Will Rising Tensions in Yemen Lead to Quick Solution or Chaos?
Local journalist Nasser Arrabyee believes that despite more planned protests, a quiet exit for President Saleh could be negotiated.
Anti-government protesters shout slogans during a demonstration demanding the resignation of Yemeni President Ali Abdullah Saleh, in Sana'a, Yemen, March 23, 2011
Last updated on: March 22, 2011 8:00 PM
Yemen's parliament has approved a law imposing a state of emergency in the country amid protest-related violence. The adoption of the emergency law Wednesday was expected, as Yemeni President Ali Abdullah Saleh's ruling party holds a majority of the parliamentary seats.
Saleh announced a state of emergency after gunmen loyal to the president opened fire on a group of protesters calling for his ouster Friday, killing a reported 52 people. A wave of government officials, tribal leaders and diplomats defected to the side of opposition protesters after the bloody crackdown. Yemen's top military figure, Major General Ali Muhsen al-Ahmar, also defected to "support the peaceful revolution."
Nasser Arrabyee, a Yemeni journalist based in Sana'a who writes for the Cairo-based Al Ahram Weekly and the Dubai-based Gulf News daily newspaper, regularly covers events in Yemen for major international newspapers and on his own blog.
VOA's Davin Hutchins spoke with him by phone to find out more about how last week's killings may alter events in coming days.
Arrabyee: Ali Muhsen has been the main pillar of Saleh’s rule over the last 30 years, and he is from the same village, from the same clan [as Saleh] – from Sanhan, and from the same family. So it is difficult to say now whether he is a completely honest fellow. There is a possibility that they agreed, that they made a deal to help Saleh find a peaceful solution for transferring power. And also, at the same time, to secure a safe exit for Saleh…. but I would say [the situation] could end at any moment.

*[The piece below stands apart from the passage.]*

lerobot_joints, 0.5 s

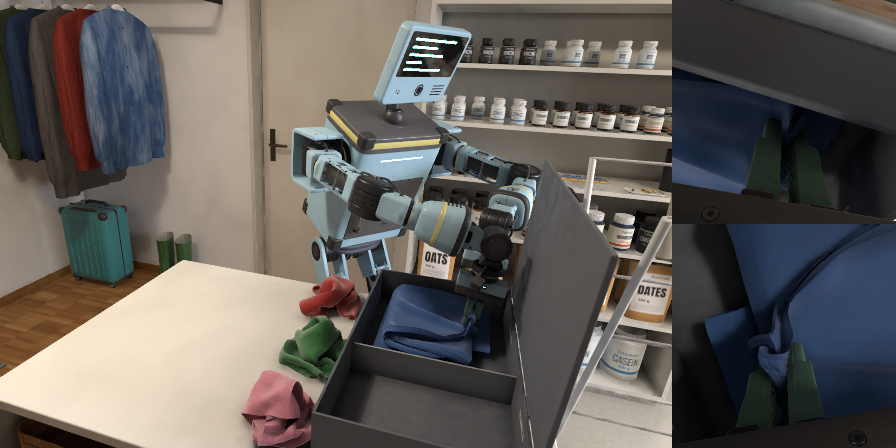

Hutchins: You said in a recent blog post that the crisis was at its end, and that last Friday was a turning point, but Saleh has not really changed his position other than to say that he will step down by the end of the year. So, what makes you so sure that this won’t be a drawn out stalemate.
Arrabyee: When I said that the end was very close I meant that there will be some kind of deal. This is what I see from the previous history, because right now there is a lot of effort from inside and outside Yemen to reach a deal to transfer power….
Hutchins: When we saw what was happening in the final days of the Mubarak regime in Egypt, when there was a crackdown or supression, that seemed to motivate the protesters even more. The protesters in Yemen are already organizing for this Friday. Do you think that the numbers will be larger because of what happened last Friday? What do you expect exactly?
Arrabyee: I think the protests will be stronger, that there will be more and more protesters, because of what happened last Friday and because of a direct call from the opposition [for more rallies]. It will be a decisive Friday, but at the same time I am not expecting [a repeat of the violence last Friday], but something strong, something in the direction of finding a solution.